Critical Unsolved Problems 🔴
Problem #1: Data Distribution (Sharding) 📊
Question: How to split data across 500 servers?
Strategies to explore:
- Alphabetical (A-M on Servers 1-250, N-Z on Servers 251-500)?
- Geographic distribution?
- User ID-based partitioning?
- Other approaches?
Problem #2: Intelligent Routing 🧭
Question: How does load balancer know which server contains which user's data?
Approaches to explore:
- Hash-based routing (user ID hashing)
- Round-robin
- Least connections
- Session affinity/sticky sessions
- Consistent hashing
Load Balancer Failure During Request 💀
Scenario:
- Client sends request
- Load balancer forwards to backend
- Load balancer crashes before response
- Backend processes and generates response
- Response has nowhere to go (LB dead)
Result:
- Client experiences request timeout
- Client automatically retries with different load balancer
- Eventually succeeds
Impact: Perceived as slow request, not catastrophic failure.
Why acceptable:
- Load balancer failures are rare
- Multiple load balancers provide redundancy
- Client retry logic handles transient failures
Load Balancer Request Routing 💻
Pseudo-code Implementation
Basic request handling flow:
const userID = request.userID; // Load balancer receives request
const serverID = consistentHashing.getServerForUser(userID); // Determine target server using routing algorithm
const response = await makeRequestTo(serverID, request); // Forward request to selected server
return response; // Return response to original callerRequest lifecycle:
- Load balancer receives client request
- Extract user/request metadata
- Apply routing algorithm (consistent hashing, round-robin, etc.)

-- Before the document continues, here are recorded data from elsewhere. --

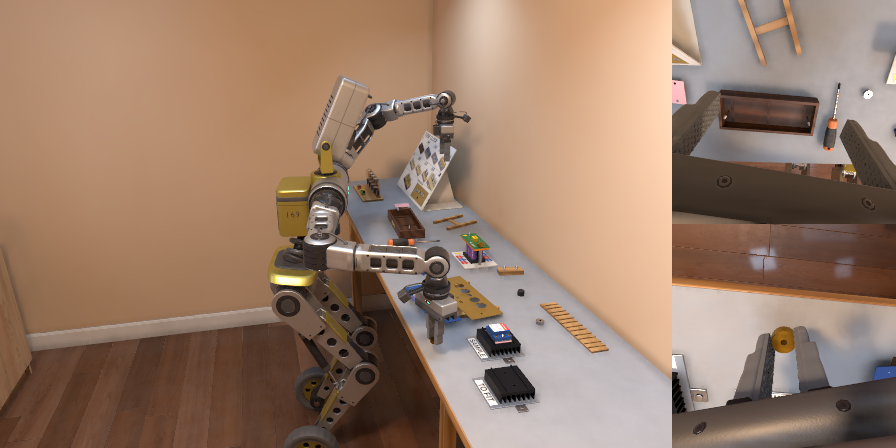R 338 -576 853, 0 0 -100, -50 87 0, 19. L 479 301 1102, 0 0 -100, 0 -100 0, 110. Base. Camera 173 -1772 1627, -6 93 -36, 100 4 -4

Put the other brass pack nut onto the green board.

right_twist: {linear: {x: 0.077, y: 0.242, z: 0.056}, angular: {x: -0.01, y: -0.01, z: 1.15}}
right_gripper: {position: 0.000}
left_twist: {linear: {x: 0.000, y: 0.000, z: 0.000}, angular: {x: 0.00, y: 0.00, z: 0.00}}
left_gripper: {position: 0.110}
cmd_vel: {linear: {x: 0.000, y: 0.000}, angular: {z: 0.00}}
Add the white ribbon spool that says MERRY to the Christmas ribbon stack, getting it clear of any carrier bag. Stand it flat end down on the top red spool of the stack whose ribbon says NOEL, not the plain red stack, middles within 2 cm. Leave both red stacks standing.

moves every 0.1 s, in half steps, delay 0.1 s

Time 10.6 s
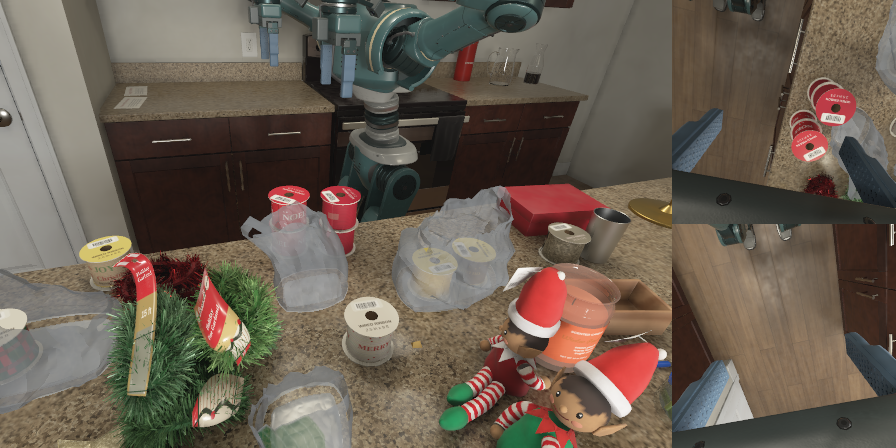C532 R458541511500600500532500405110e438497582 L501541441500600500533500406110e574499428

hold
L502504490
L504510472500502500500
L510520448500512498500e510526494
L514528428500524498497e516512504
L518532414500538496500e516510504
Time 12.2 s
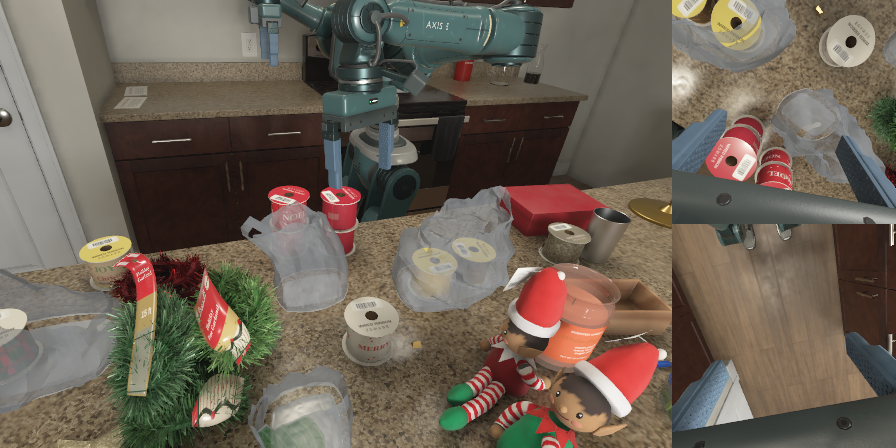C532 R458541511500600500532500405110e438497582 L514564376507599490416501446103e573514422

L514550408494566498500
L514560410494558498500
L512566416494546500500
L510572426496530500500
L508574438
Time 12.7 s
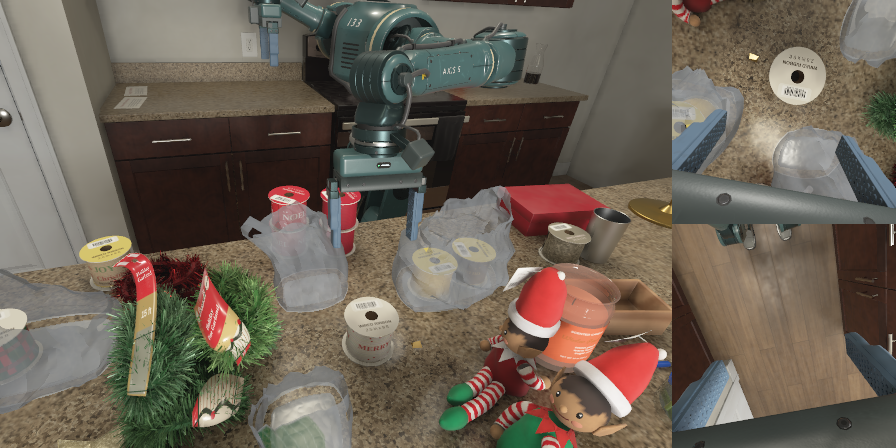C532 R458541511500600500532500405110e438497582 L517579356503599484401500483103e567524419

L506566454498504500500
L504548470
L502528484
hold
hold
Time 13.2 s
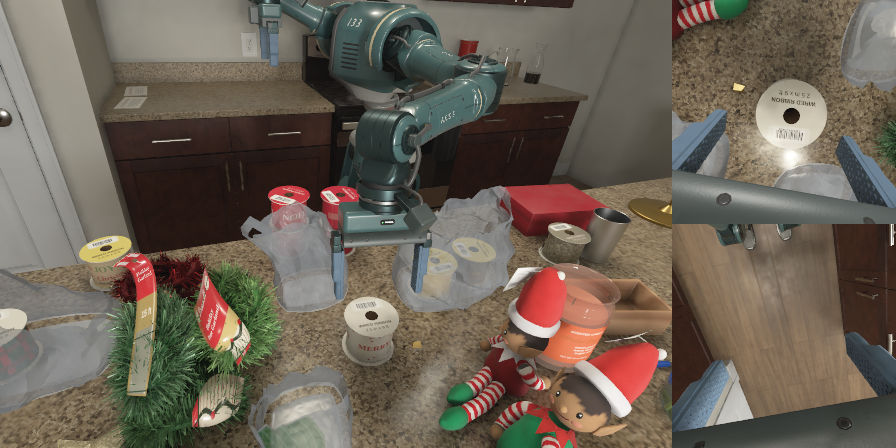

- Forward to selected backend server
- Wait for server response (request thread remains open)
- Return response to original client
Concurrency Model
Handling parallel requests:
- Multiple simultaneous requests = multiple function instances
- Each request has dedicated thread
- Each maintains independent context
- Program counter tracks execution state
- Response returns to exact caller via thread context
SSL/TLS Termination 🔒
Network Architecture Layers
Untrusted network (public internet):
- Client connections require encryption
- SSL/TLS handshake occurs
- Load balancer terminates SSL connection
Trusted VPC (private network):
- Behind load balancer
- Internal server communication
- Can use unencrypted connections (performance optimization)

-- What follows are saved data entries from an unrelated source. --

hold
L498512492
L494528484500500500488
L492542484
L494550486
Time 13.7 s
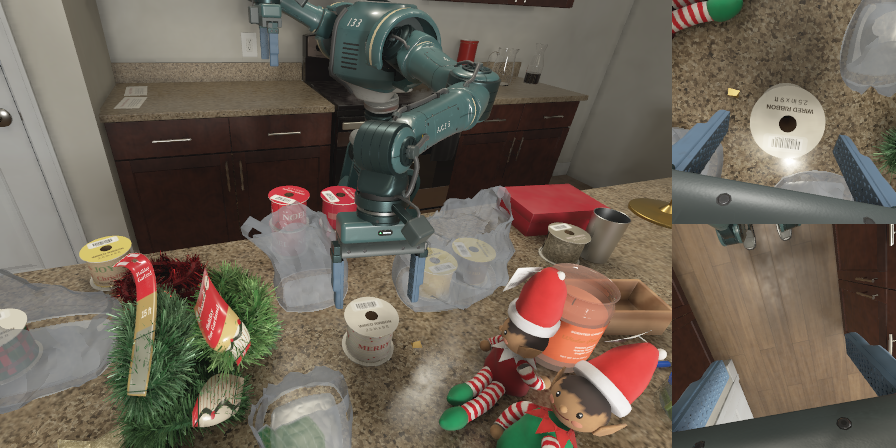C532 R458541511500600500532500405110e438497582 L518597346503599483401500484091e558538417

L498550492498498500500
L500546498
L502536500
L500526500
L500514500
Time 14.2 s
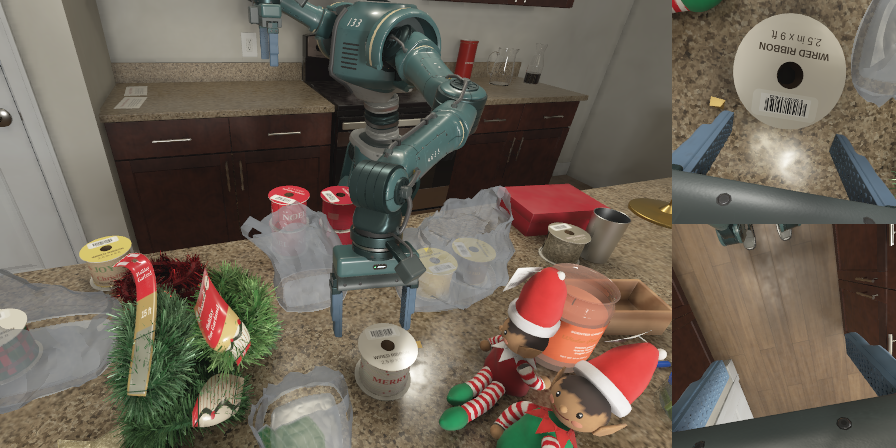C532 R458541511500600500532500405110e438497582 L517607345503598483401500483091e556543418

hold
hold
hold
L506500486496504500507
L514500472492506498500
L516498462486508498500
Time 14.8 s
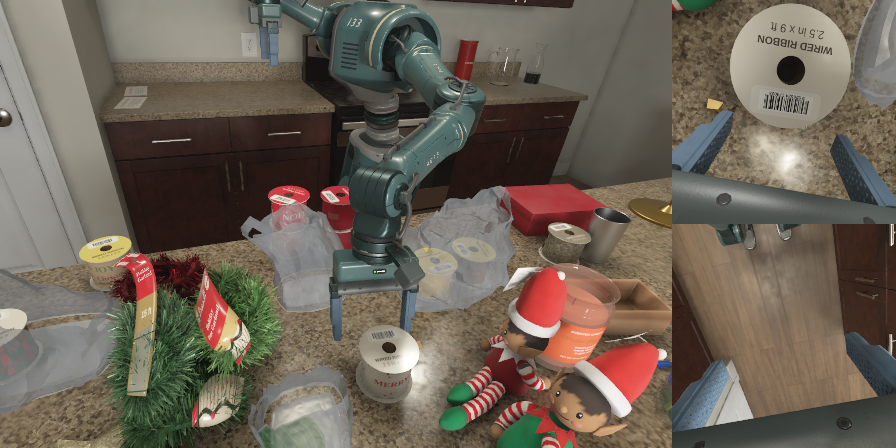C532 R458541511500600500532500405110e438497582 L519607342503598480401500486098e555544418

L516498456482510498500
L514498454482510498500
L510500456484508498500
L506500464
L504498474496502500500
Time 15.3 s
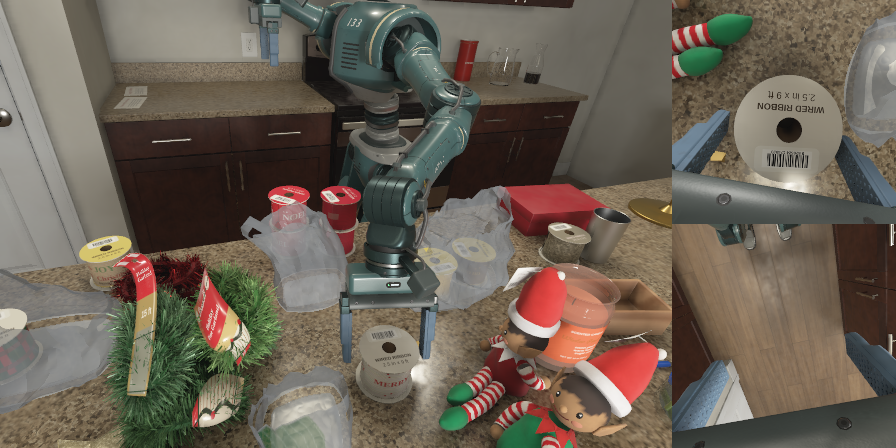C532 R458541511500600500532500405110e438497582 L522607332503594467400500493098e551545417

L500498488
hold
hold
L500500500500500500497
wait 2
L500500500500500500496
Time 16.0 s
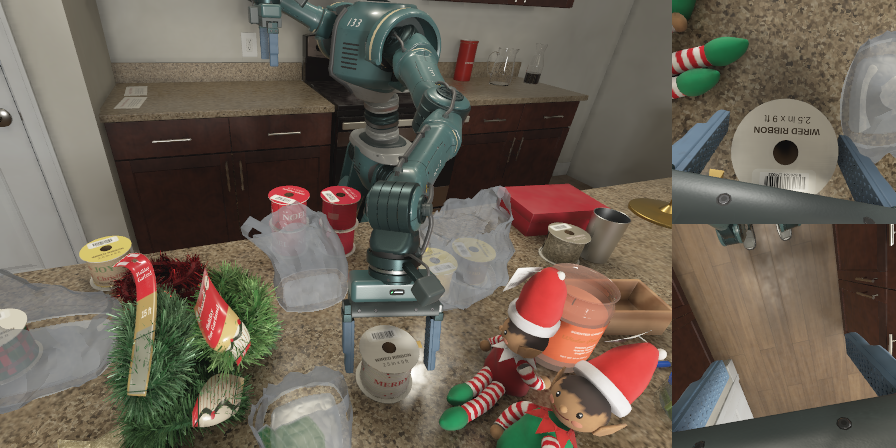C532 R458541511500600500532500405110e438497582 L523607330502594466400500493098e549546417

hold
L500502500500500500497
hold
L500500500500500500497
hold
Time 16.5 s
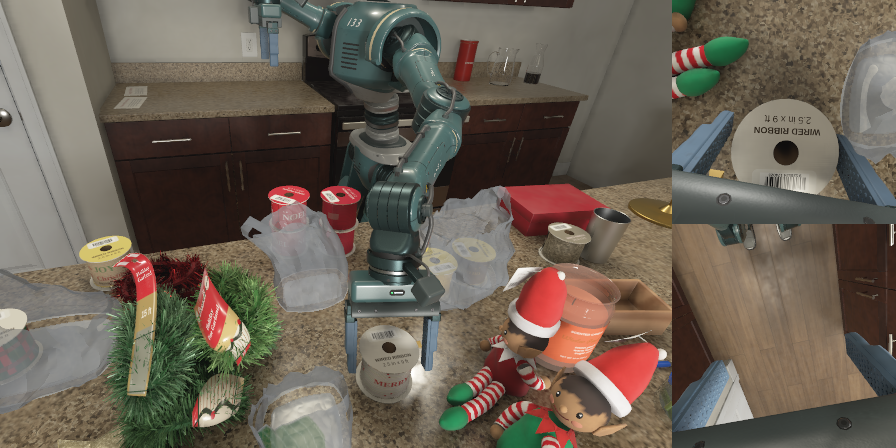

SSL termination point: Load balancer acts as security boundary.
Benefit: Internal traffic optimization while maintaining external security.
DNS Configuration for Load Balancers 🌐
Single Load Balancer Routing
Requirement: Route all traffic to specific load balancer (LB1)

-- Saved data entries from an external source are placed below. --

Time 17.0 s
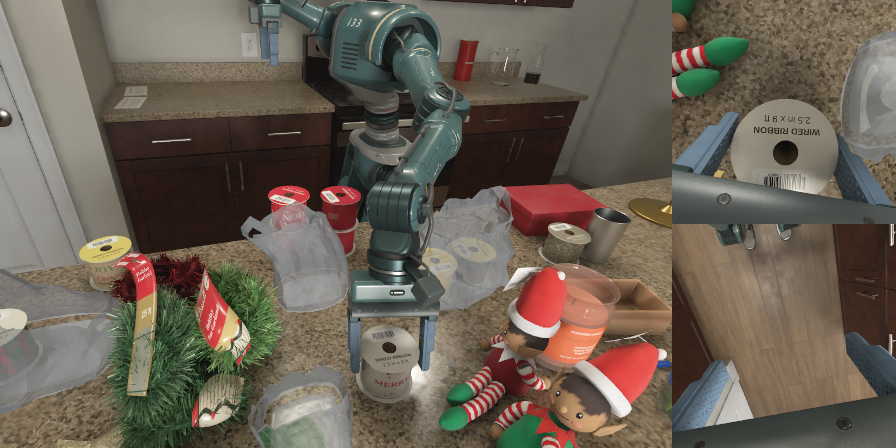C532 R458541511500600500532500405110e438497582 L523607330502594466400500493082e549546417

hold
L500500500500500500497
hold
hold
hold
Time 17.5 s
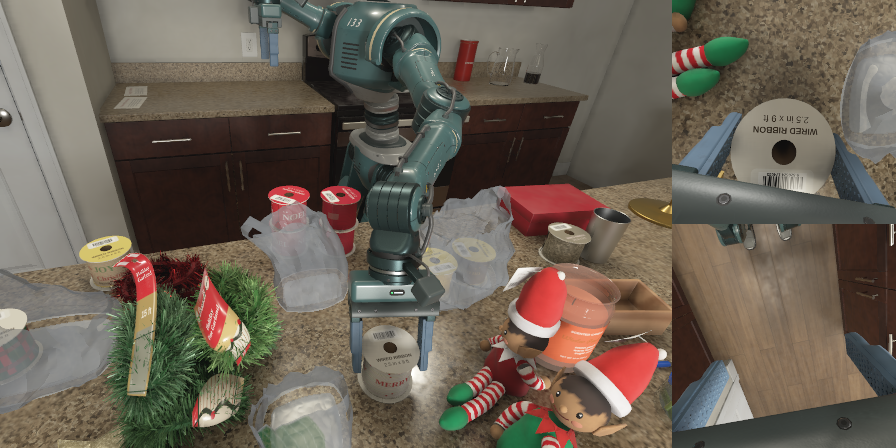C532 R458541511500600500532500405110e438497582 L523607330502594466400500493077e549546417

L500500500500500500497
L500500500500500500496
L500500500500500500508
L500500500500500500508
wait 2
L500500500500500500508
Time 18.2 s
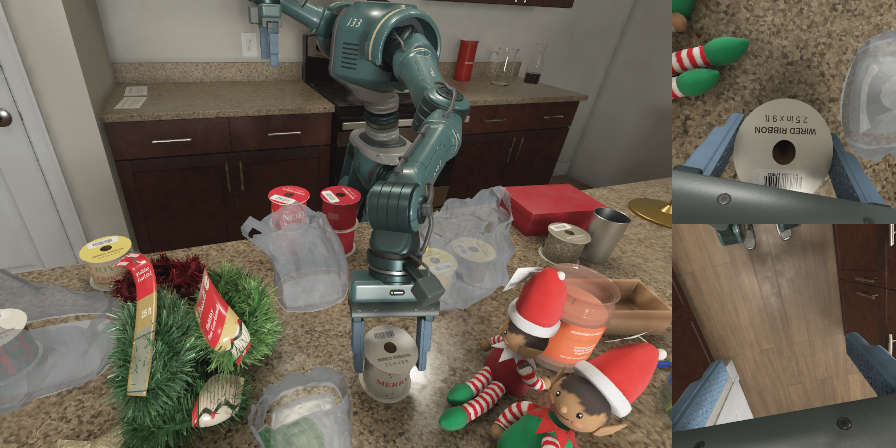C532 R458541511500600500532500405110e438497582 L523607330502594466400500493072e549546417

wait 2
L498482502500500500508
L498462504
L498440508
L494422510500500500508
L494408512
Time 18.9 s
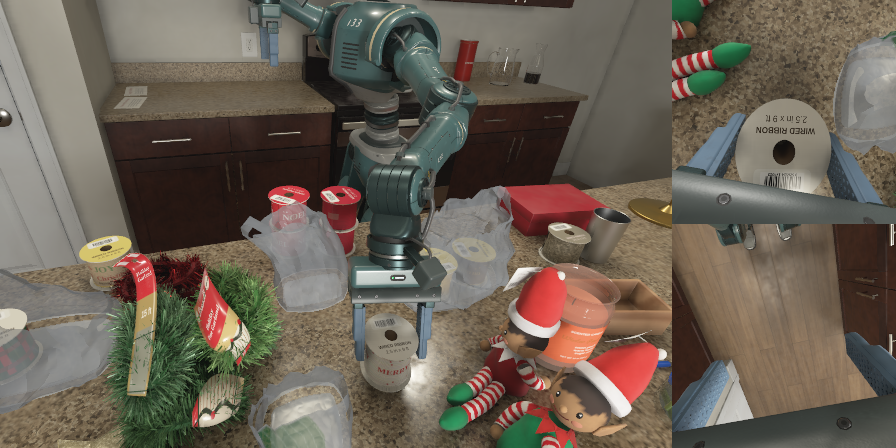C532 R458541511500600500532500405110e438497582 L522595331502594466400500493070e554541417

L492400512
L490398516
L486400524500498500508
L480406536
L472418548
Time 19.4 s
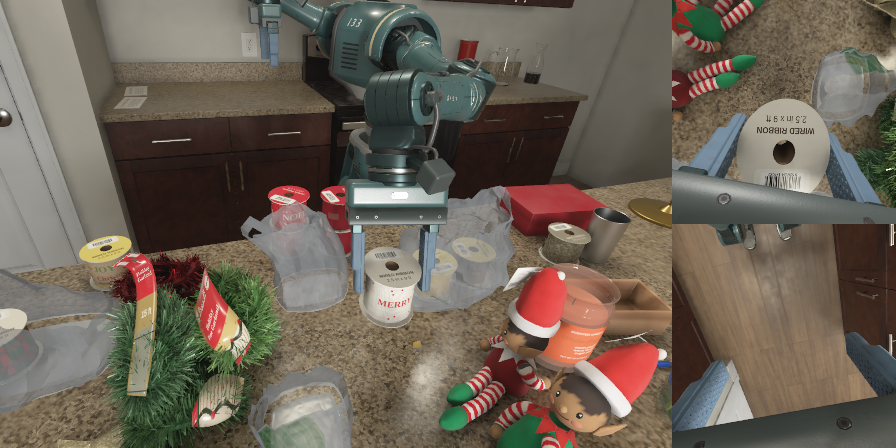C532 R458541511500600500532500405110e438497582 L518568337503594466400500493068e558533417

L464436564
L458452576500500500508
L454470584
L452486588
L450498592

Solution: Configure single A record in DNS
Example:
maya.com → 10.0.0.1 (LB1 IP address)Result: All client requests automatically route to specified load balancer.
DNS vs Client Requests
Configuration phase:
- Domain owner configures DNS through registrar dashboard
- Sets A records, load balancer IPs, routing rules
Request phase:
- Client queries DNS for IP address
- DNS returns IP
- Client connects directly to IP (does not contact registrar)
Key distinction: Registrar used for configuration only. Clients never interact with registrar during normal operation.
Key Takeaways 💡
- Multiple load balancers eliminate single point of failure.
- Hierarchical load balancing doesn't solve SPOF.
- DNS is too slow for real-time failure recovery.
- Reverse proxies enable security boundaries.
- Random routing breaks data locality.
- Intelligent routing requires data locality awareness.
- Load balancer failures are tolerable with redundancy.
- Request routing involves metadata extraction.